Experimental investigation and micromagnetic simulations of hybrid CoCrO/Ni coaxial nanostructures.

Multiphase CoCrO/Ni core-shell nanowires (NWs) have been synthesized within anodic aluminum oxide membranes by the combination of the sol-gel method with electrodeposition techniques. X-ray diffraction and x-ray photoemission spectroscopy results confirmed the formation of a cubic spinel structure of CoCrO shell with space group Fd-3m (227). The morphology and composition of the as-grown NWs were studied by field emission scanning electron microscopy, as well as transmission electron microscopy. The magnetic properties of the CoCrO NT shell and hybrid CoCrO/Ni NWs were measured at low temperature using a physical property measurement system.

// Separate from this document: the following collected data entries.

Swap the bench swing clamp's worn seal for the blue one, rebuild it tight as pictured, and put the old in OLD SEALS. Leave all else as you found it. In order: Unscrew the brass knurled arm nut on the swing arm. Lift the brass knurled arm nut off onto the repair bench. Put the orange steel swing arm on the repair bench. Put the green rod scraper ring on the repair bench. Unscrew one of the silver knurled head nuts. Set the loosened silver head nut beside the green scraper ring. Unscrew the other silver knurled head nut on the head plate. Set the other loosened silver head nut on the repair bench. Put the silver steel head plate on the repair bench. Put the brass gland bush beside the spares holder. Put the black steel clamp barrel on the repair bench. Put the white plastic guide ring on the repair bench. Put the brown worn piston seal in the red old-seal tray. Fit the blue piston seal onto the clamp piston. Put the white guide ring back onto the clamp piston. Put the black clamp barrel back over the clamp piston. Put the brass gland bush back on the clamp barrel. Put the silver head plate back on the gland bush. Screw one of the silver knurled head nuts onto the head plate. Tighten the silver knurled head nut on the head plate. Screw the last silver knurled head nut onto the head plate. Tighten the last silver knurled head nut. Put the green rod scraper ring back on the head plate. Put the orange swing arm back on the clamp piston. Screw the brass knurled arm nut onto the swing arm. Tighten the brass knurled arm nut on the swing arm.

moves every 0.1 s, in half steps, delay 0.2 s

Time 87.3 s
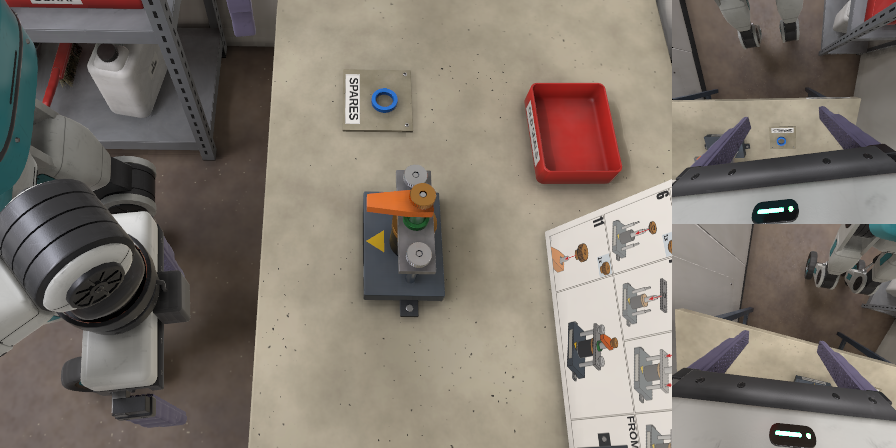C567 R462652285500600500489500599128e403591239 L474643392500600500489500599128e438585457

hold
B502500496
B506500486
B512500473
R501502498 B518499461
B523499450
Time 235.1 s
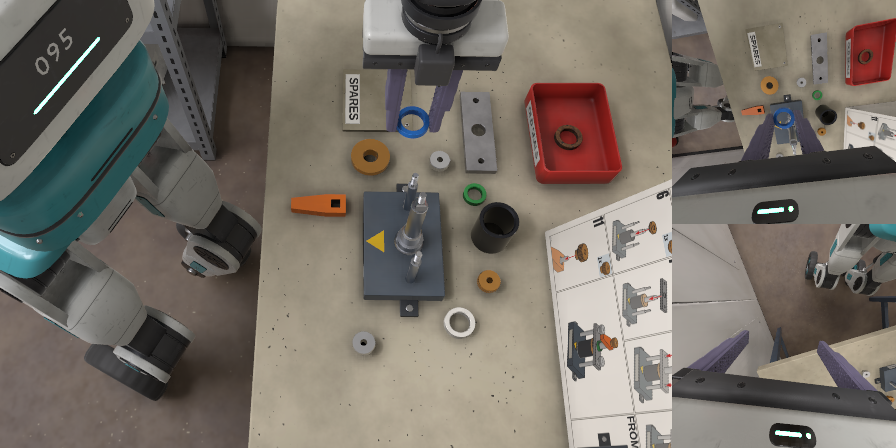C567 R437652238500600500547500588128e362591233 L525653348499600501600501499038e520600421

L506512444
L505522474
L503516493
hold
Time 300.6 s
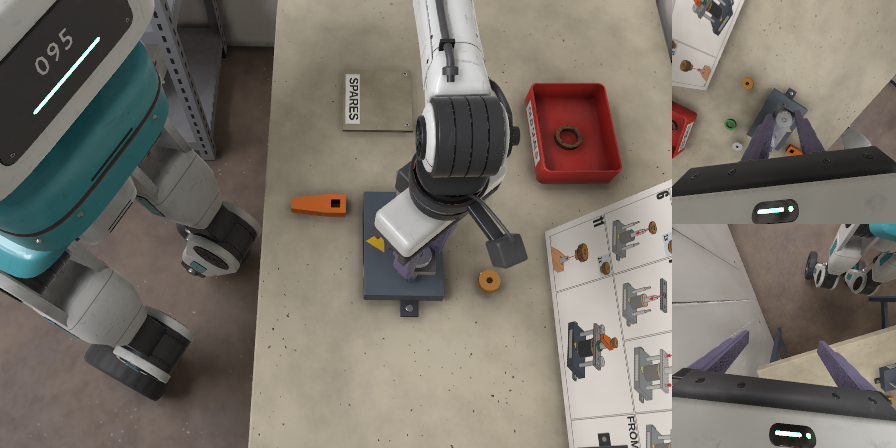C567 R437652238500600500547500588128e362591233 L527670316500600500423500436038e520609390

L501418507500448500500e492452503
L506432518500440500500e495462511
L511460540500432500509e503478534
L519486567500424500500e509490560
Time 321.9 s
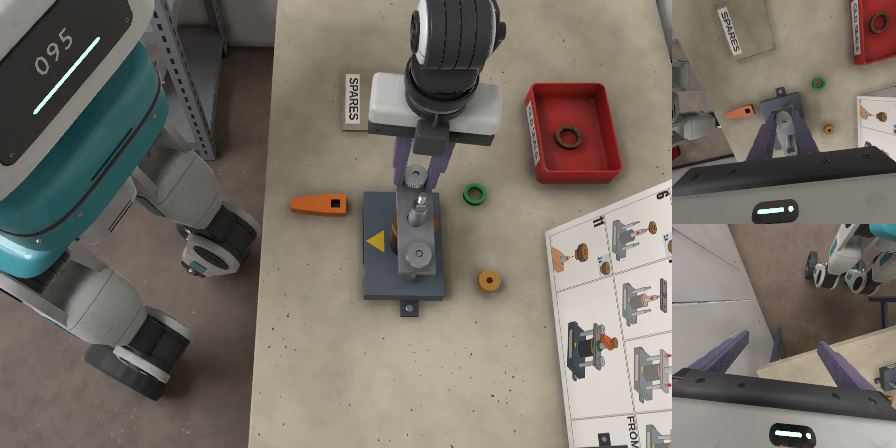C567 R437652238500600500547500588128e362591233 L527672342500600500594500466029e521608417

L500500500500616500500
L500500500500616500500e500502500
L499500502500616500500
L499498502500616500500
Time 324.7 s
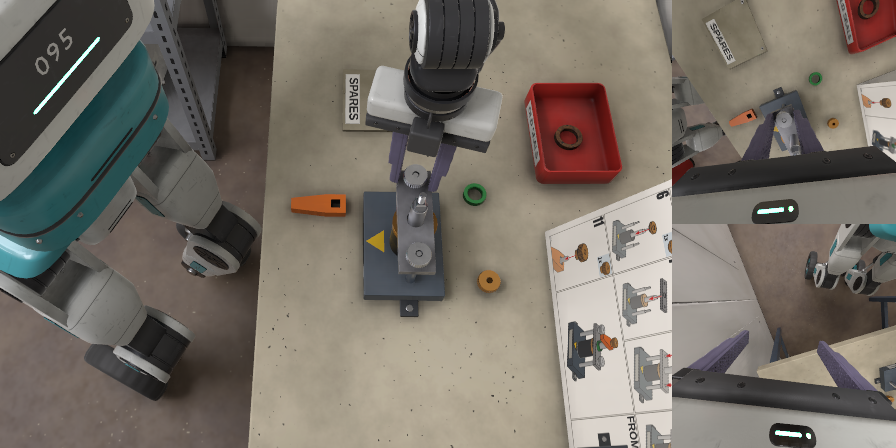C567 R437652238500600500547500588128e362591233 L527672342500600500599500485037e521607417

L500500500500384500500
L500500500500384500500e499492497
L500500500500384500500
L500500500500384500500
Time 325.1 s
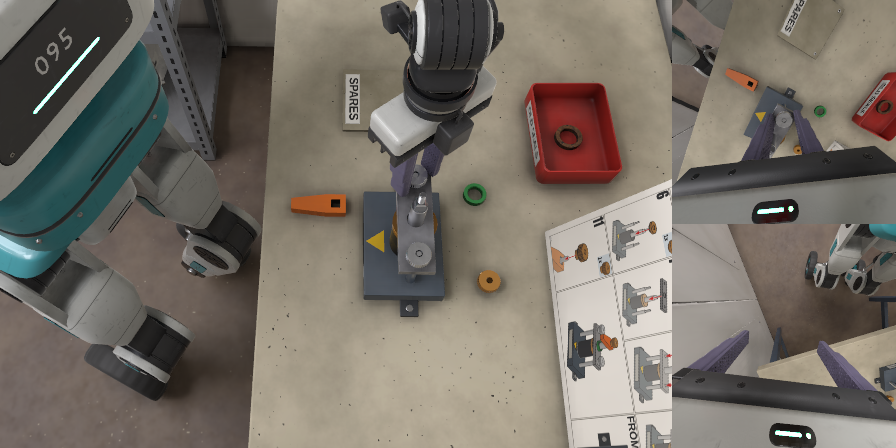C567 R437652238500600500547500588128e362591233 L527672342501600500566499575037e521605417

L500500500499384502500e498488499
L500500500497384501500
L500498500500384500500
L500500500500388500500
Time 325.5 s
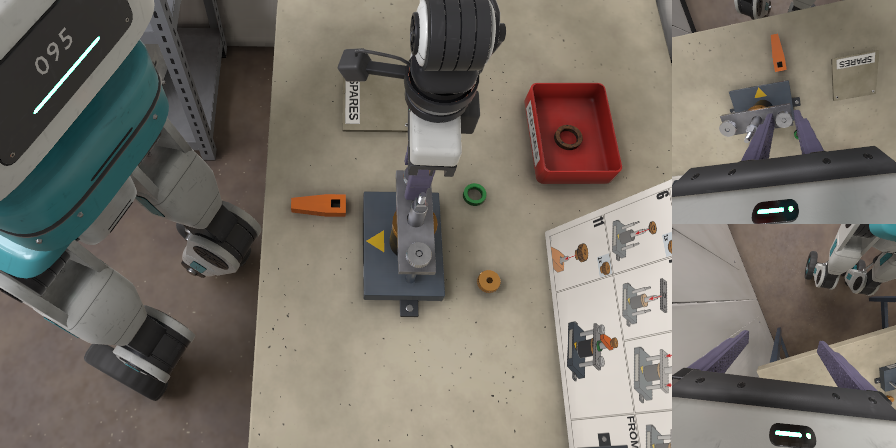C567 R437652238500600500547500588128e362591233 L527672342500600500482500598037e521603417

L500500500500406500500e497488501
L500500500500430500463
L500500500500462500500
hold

The temperature dependence of the magnetization curves showed that CoCrO NTs undergo a transition from a paramagnetic state to a ferrimagnetic state at about 90 K and a spiral ordering transition temperature near 22 K. An enhanced coercivity and saturation field were observed for the CoCrO/Ni core-shell NWs compared to the single-phase Ni NWs. Micromagnetic simulation results indicated that there is a strong coupling between the shell and core layers during the magnetization reversal process. The combination of hard CoCrO and soft Ni in a single NW structure may have potential applications in future multifunctional devices.